Ischemic stroke is the leading cause of disability and death worldwide. Currently, the only proven treatment for ischemic stroke is restoring the cerebral blood supply. In addition, some of the tissue is damaged during the subsequent reperfusion because of the overproduction of reactive oxygen species (ROS). Furthermore, antioxidant therapies have shown promise in preclinical studies for the treatment of ischemia-reperfusion injury. However, their therapeutic efficacy has been limited because of their low bioavailability in brain. To resolve this issue, we synthesized ROS-responsive, fan-shaped dendrimer nanoparticles (NPs) and conjugated them with a blood-brain barrier (BBB)-targeting peptide, COG1410, and salvianic acid A (SA), which is an effective antioxidant in ischemic stroke. The BBB targeting peptide acts as a ligand of the nanocarrier system and penetrates the BBB through the endocytosis of the ligand receptor. The results showed that T-SA-NPs not only target and accumulate in the infarct area, they also reduce over 2 times of the infarct area and reverse the behavioral deficits in MCAO mice, which illustrates that these NPs have an effective therapeutic effect on the ischemic stroke. In addition, these NPs had no toxicity in any organs of the body. Importantly, the present study provides an alternative strategy for delivering antioxidants to the brain and achieving targeted therapy of ischemic stroke.

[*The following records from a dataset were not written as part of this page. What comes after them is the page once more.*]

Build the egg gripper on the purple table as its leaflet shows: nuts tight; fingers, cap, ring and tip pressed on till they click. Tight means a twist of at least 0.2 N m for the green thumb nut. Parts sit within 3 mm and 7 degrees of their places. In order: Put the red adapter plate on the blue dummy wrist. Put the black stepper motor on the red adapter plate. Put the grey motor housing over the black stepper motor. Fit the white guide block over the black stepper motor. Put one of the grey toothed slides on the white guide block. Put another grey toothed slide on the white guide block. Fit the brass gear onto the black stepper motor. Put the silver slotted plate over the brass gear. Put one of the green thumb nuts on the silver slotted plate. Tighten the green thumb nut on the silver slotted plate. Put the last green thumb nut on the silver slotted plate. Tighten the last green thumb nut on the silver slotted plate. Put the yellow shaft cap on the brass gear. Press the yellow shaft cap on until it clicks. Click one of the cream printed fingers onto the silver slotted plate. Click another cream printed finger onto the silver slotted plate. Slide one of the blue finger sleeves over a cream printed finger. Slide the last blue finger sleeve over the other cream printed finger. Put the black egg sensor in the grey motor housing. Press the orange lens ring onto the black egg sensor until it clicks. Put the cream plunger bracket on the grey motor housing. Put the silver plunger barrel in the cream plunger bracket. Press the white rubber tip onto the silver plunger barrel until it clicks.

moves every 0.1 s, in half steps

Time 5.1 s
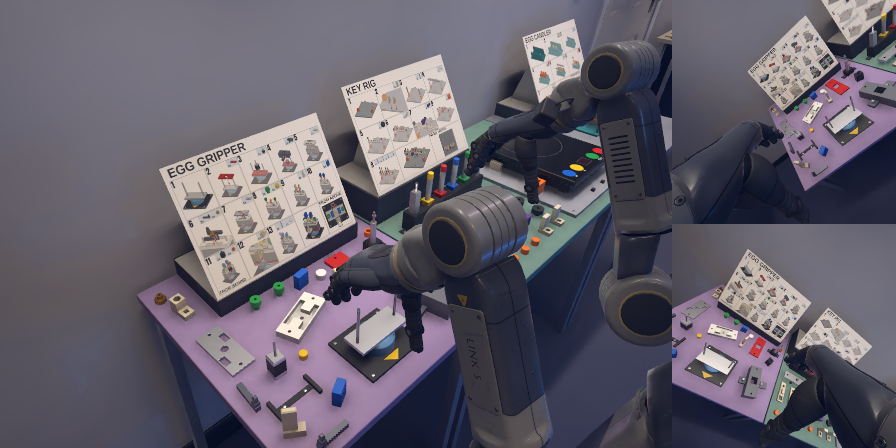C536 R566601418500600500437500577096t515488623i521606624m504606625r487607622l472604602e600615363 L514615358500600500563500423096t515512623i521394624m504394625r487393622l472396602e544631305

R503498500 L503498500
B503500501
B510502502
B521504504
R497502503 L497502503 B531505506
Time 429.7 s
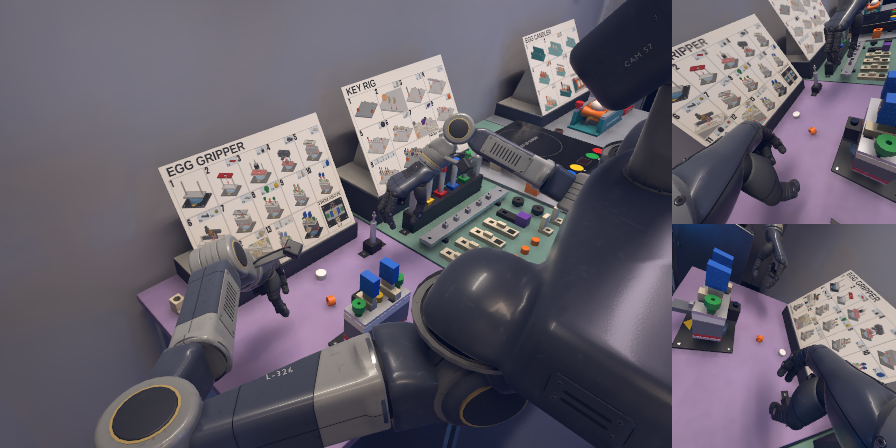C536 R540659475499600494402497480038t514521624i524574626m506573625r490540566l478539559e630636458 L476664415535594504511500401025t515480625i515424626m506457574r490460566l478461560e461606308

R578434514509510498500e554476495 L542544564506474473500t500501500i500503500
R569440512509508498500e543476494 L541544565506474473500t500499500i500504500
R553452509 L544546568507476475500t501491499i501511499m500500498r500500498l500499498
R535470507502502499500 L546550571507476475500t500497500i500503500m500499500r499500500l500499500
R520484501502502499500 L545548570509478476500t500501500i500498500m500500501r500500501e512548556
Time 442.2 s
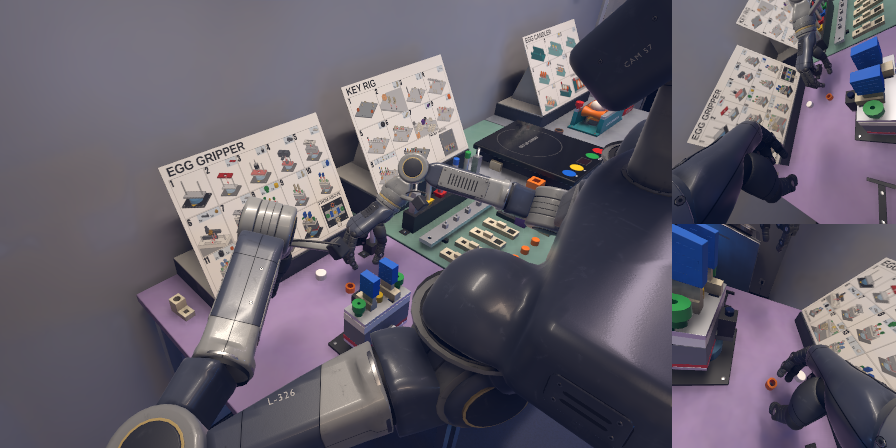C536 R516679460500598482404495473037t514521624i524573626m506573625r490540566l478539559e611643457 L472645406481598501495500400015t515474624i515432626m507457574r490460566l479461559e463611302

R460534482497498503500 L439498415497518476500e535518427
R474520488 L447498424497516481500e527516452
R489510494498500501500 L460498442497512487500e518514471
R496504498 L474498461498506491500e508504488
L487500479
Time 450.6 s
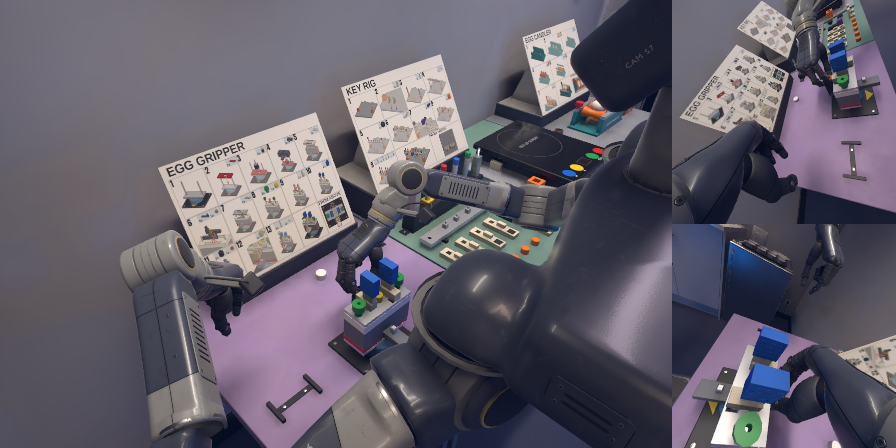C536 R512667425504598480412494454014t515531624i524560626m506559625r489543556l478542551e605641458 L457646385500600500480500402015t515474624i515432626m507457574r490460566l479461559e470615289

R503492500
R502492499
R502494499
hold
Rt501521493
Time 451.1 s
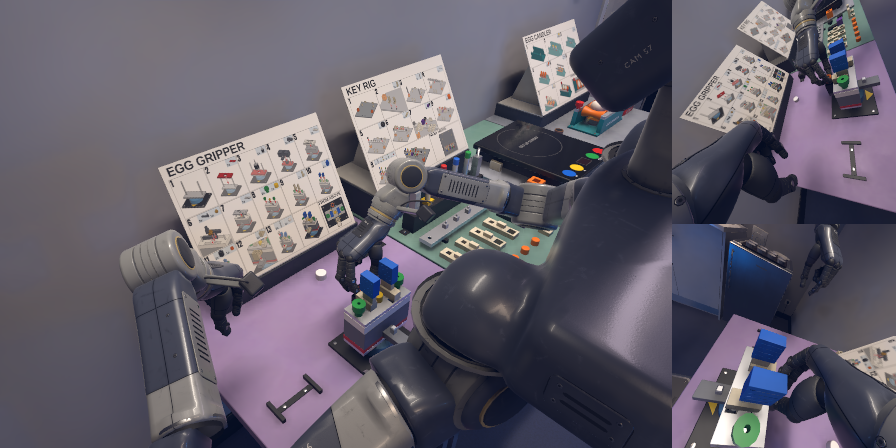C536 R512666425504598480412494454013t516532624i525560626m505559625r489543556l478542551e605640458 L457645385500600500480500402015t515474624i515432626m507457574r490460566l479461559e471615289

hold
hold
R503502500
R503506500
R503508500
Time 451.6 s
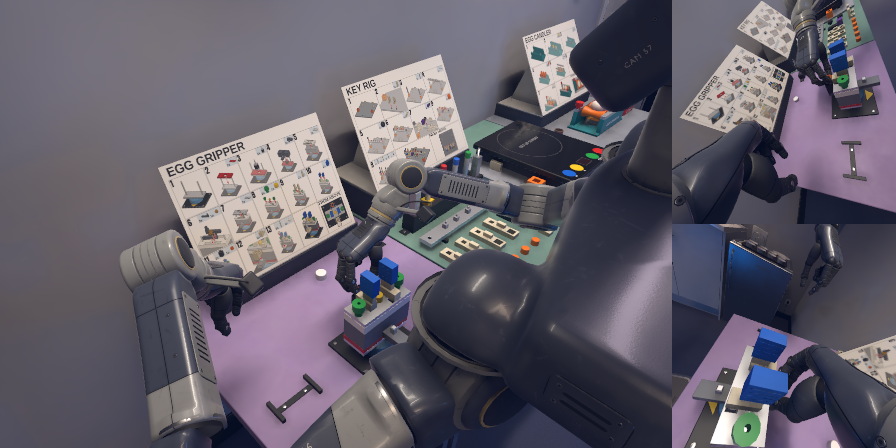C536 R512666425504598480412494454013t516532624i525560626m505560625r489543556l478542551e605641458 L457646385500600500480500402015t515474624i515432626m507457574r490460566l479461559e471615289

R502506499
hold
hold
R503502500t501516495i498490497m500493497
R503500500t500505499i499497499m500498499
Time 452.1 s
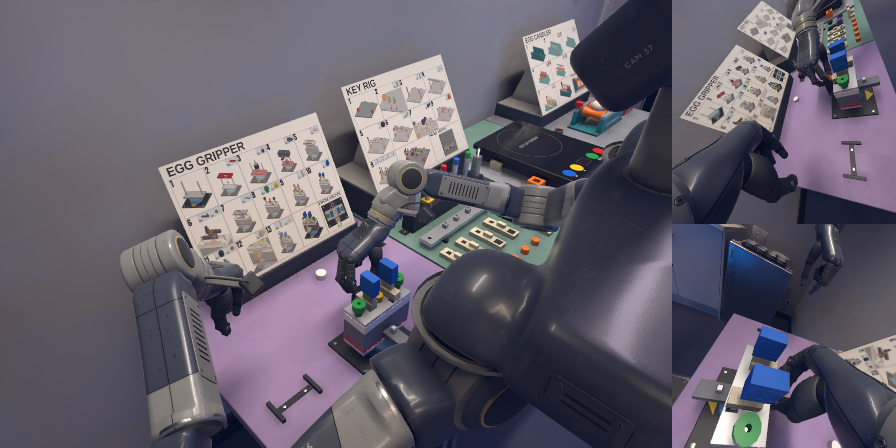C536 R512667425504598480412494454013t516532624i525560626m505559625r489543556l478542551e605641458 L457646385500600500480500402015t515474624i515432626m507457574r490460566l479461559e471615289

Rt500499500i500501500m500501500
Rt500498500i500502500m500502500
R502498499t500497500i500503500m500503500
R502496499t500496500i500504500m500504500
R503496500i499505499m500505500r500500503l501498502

缺血性中风是世界范围内致残和死亡的主要原因。当前，对缺血性中风唯一有效的疗法是恢复脑血供。另外，由于活性氧（ROS）的过量产生，在随后的再灌注期间一些组织受到损害。此外，抗氧化剂疗法在临床前研究中显示出了治疗缺血再灌注损伤的前景。然而，由于它们在脑中的生物利用度低，它们的治疗功效受到限制。为解决此问题，我们合成了ROS反应性，扇形的树枝状大分子纳米颗粒（NPs），并将其与靶向血脑屏障（BBB）的肽COG1410和丹酚酸A（SA）偶联，后者是有效的抗氧化剂在缺血性中风。BBB靶向肽充当纳米载体系统的配体，并通过配体受体的内吞作用穿透BBB。结果表明，T-SA-NPs不仅靶向并聚集在梗塞区域，而且还减少了梗塞区域的2倍以上，并且逆转了MCAO小鼠的行为缺陷，这说明这些NPs对MCAO小鼠具有有效的治疗作用。缺血性中风。另外，这些NP对身体的任何器官都没有毒性。重要的是，本研究提供了将抗氧化剂输送到大脑并实现缺血性卒中靶向治疗的替代策略。它们还减少了梗塞面积的2倍以上，并逆转了MCAO小鼠的行为缺陷，这说明这些NP对缺血性中风具有有效的治疗作用。另外，这些NP对身体的任何器官都没有毒性。重要的是，本研究提供了将抗氧化剂输送至大脑并实现缺血性中风的靶向治疗的替代策略。它们还减少了梗塞面积的2倍以上，并逆转了MCAO小鼠的行为缺陷，这说明这些NP对缺血性中风具有有效的治疗作用。另外，这些NP对身体的任何器官都没有毒性。重要的是，本研究提供了将抗氧化剂输送到大脑并实现缺血性卒中靶向治疗的替代策略。